Greg, any preferences?

2007-08-07 03:03:03

by Greg KH

[permalink] [raw]
Subject: Re: [PATCH] pci_get_device call from interrupt in reboot fixups

On Mon, Aug 06, 2007 at 11:16:20AM +0400, Denis V. Lunev wrote:
> Greg KH wrote:
> > On Fri, Aug 03, 2007 at 02:39:24PM +0400, Denis V. Lunev wrote:
> >> The following calltrace is possible now:
> >> handle_sysrq
> >> machine_emergency_restart
> >> mach_reboot_fixups
> >> pci_get_device
> >> pci_get_subsys
> >> down_read
> >> The patch obtains PCI device during initialization to avoid bothering PCI
> >> search engine in interrupt. Devices used in this code are not supposed to
> >> be pluggable, so it looks safe to keep them.
> >
> > What devices are supposed to be affected here? Are you sure that they
> > can't be removed later?
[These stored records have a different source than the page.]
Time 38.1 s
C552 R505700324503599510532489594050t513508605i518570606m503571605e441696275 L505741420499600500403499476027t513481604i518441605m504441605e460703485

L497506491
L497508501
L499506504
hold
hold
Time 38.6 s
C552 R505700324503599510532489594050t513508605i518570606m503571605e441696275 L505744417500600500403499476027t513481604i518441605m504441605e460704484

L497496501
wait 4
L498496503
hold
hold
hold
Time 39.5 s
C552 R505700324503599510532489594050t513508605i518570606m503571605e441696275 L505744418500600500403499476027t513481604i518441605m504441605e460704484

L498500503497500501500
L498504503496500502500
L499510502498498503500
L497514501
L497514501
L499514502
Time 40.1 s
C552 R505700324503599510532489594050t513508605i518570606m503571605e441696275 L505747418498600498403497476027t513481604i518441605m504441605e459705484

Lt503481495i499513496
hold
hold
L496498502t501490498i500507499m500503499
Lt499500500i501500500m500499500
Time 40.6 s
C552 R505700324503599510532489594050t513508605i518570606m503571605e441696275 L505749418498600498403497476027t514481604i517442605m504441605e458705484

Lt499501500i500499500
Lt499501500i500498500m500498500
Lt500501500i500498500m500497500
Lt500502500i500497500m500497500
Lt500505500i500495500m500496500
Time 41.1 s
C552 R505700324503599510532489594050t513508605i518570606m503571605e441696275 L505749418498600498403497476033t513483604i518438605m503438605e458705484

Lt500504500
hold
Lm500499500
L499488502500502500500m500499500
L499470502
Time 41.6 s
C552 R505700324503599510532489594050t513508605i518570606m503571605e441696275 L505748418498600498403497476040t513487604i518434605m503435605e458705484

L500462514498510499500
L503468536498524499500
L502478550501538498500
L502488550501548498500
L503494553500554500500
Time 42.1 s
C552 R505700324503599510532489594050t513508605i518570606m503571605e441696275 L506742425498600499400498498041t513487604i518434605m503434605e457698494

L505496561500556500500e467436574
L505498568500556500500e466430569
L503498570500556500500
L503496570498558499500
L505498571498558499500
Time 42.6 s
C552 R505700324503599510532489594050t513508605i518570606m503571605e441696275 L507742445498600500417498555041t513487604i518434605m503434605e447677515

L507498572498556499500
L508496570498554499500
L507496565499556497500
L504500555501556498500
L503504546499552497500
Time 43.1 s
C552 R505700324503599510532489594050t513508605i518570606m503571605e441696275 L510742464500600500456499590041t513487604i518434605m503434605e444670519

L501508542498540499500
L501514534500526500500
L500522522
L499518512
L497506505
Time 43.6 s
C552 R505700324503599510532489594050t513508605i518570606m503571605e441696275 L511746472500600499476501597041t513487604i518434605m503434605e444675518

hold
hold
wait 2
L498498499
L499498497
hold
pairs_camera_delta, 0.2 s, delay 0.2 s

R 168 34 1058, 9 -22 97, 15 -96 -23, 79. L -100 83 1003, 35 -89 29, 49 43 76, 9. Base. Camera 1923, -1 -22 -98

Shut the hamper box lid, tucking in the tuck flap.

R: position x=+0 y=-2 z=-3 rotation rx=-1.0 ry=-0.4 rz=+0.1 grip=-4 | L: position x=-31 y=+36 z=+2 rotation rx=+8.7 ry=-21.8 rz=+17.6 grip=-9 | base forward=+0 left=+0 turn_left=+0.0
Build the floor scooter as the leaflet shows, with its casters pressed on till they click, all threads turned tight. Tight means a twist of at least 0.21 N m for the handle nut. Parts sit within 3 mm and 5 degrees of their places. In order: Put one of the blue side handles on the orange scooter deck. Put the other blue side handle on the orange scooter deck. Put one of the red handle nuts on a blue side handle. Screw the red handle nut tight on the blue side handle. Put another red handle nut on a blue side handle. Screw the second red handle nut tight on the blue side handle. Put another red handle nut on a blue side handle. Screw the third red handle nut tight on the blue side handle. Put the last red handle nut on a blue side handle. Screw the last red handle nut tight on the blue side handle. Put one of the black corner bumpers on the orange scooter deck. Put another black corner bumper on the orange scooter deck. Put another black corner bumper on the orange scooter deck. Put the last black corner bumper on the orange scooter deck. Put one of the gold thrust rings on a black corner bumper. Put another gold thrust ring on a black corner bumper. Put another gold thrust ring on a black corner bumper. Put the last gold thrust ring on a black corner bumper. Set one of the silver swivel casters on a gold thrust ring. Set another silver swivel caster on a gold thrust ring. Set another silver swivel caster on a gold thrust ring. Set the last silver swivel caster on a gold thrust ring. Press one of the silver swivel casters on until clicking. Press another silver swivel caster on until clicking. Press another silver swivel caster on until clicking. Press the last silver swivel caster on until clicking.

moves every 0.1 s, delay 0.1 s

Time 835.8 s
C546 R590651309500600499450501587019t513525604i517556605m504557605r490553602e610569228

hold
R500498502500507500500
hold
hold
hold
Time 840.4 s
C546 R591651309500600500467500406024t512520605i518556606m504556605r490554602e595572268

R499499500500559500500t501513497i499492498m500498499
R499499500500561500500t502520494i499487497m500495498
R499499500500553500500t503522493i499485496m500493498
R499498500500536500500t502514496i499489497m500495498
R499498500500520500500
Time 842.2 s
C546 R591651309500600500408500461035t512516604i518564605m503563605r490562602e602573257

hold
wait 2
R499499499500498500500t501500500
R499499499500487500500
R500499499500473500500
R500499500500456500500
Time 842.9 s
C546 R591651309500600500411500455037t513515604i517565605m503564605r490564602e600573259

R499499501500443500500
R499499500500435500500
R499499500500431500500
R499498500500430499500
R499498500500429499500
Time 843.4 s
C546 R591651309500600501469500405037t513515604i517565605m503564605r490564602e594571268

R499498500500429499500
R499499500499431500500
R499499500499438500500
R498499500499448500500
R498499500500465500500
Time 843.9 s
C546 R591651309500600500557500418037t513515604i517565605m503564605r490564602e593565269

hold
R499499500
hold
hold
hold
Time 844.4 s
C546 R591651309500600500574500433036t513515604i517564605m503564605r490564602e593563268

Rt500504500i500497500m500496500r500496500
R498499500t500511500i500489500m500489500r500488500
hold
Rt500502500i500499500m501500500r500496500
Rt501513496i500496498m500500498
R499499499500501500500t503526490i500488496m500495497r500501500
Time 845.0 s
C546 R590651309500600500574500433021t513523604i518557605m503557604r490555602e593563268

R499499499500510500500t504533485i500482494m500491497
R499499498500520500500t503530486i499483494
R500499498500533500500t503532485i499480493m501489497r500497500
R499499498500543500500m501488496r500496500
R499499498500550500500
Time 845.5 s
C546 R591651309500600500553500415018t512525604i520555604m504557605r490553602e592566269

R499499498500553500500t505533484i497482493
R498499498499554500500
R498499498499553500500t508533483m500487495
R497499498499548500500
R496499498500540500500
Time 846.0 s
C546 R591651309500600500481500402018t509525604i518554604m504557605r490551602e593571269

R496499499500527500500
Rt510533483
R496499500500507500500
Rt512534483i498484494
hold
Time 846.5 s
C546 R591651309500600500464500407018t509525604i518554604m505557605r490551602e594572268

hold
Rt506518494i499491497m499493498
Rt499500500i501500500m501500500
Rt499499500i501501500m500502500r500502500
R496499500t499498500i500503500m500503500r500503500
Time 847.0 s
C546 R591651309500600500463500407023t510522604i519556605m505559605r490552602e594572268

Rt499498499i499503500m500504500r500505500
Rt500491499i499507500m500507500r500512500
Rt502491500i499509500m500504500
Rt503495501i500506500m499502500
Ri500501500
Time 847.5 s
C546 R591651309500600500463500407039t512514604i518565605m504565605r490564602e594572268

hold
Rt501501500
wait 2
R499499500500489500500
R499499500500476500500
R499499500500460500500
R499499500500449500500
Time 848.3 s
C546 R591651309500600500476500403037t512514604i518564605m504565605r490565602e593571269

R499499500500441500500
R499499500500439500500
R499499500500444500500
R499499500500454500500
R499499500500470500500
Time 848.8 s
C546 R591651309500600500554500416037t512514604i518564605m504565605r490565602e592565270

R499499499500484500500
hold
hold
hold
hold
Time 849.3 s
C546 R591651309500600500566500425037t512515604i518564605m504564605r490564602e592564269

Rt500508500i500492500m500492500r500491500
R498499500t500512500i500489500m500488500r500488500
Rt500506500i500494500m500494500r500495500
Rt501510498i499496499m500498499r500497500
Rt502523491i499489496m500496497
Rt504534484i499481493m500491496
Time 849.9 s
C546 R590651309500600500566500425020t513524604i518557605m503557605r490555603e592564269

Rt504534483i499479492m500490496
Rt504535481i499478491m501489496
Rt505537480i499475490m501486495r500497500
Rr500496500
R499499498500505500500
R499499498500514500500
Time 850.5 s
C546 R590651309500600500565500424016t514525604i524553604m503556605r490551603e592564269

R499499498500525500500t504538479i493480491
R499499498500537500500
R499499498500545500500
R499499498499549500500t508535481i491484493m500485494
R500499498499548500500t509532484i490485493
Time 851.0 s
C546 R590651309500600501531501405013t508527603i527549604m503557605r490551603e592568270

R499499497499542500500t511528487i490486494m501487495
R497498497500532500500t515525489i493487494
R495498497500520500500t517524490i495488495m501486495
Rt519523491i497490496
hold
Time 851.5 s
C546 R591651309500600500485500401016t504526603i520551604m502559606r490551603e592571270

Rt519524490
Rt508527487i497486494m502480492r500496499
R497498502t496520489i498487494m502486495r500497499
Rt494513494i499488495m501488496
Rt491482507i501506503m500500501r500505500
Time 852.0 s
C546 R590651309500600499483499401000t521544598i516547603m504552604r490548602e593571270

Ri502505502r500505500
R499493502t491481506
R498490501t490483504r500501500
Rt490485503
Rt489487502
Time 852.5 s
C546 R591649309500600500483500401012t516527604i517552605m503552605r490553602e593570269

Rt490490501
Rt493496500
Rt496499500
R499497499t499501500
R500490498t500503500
Grabbing references here might mess with them
> > in the future.
> Right now the list is the following:
> static struct device_fixup fixups_table[] = {
> { PCI_VENDOR_ID_CYRIX, PCI_DEVICE_ID_CYRIX_5530_LEGACY,
> cs5530a_warm_reset },
> { PCI_VENDOR_ID_AMD, PCI_DEVICE_ID_AMD_CS5536_ISA, cs5536_warm_reset },
> };
>
> Though, if the approach is not suitable, we can skip fixups if we came
> from sysrq.

I don't think we really need to do fixups when we are "crashing" like
this. The user really isn't shutting down the kernel as it should
normally do.

Andrew, I really don't want to change the PCI core to handle this, as we
finally fixed a lot of issues with drivers trying to walk these lists
from interrupt context. So if you want to just hide the warning message
as we are shutting down, that's fine with me. Or just don't do the
fixups. But grabbing a reference to the pci device is unsafe in my
opinion and I do not want to do that.

thanks,

greg k-h

2007-08-07 07:25:37

by Andrew Morton

[permalink] [raw]
Subject: Re: [PATCH] pci_get_device call from interrupt in reboot fixups

On Mon, 6 Aug 2007 19:49:10 -0700 Greg KH <[email protected]> wrote:

> On Mon, Aug 06, 2007 at 11:16:20AM +0400, Denis V. Lunev wrote:
> > Greg KH wrote:
> > > On Fri, Aug 03, 2007 at 02:39:24PM +0400, Denis V. Lunev wrote:
> > >> The following calltrace is possible now:
> > >> handle_sysrq
> > >> machine_emergency_restart
> > >> mach_reboot_fixups
> > >> pci_get_device
> > >> pci_get_subsys
> > >> down_read
> > >> The patch obtains PCI device during initialization to avoid bothering PCI
> > >> search engine in interrupt. Devices used in this code are not supposed to
> > >> be pluggable, so it looks safe to keep them.
> > >
> > > What devices are supposed to be affected here? Are you sure that they
> > > can't be removed later? Grabbing references here might mess with them
> > > in the future.
> > Right now the list is the following:
> > static struct device_fixup fixups_table[] = {
> > { PCI_VENDOR_ID_CYRIX, PCI_DEVICE_ID_CYRIX_5530_LEGACY,
> > cs5530a_warm_reset },
> > { PCI_VENDOR_ID_AMD, PCI_DEVICE_ID_AMD_CS5536_ISA, cs5536_warm_reset },
> > };
> >
> > Though, if the approach is not suitable, we can skip fixups if we came
> > from sysrq.
>
> I don't think we really need to do fixups when we are "crashing" like
> this. The user really isn't shutting down the kernel as it should
> normally do.
>
> Andrew, I really don't want to change the PCI core to handle this, as we
> finally fixed a lot of issues with drivers trying to walk these lists
> from interrupt context. So if you want to just hide the warning message
> as we are shutting down, that's fine with me. Or just don't do the
> fixups. But grabbing a reference to the pci device is unsafe in my
> opinion and I do not want to do that.
>

OK, good decision ;)

One approach would be for some brave soul to pick his way through
the reboot code and ensure that we are correctly and reliably setting
system_state to SYSTEM_RESTART, then test that in __might_sleep().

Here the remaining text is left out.